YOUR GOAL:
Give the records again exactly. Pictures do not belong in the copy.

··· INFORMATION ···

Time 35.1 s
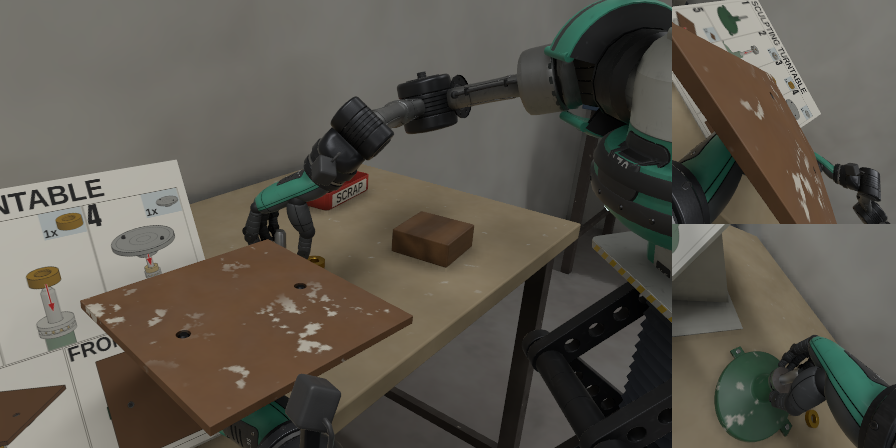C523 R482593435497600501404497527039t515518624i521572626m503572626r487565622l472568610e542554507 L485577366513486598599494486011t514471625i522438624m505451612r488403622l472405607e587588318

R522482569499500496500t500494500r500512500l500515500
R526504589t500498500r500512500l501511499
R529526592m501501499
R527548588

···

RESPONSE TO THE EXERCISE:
Time 35.1 s
C523 R482593435497600501404497527039t515518624i521572626m503572626r487565622l472568610e542554507 L485577366513486598599494486011t514471625i522438624m505451612r488403622l472405607e587588318

R522482569499500496500t500494500r500512500l500515500
R526504589t500498500r500512500l501511499
R529526592m501501499
R527548588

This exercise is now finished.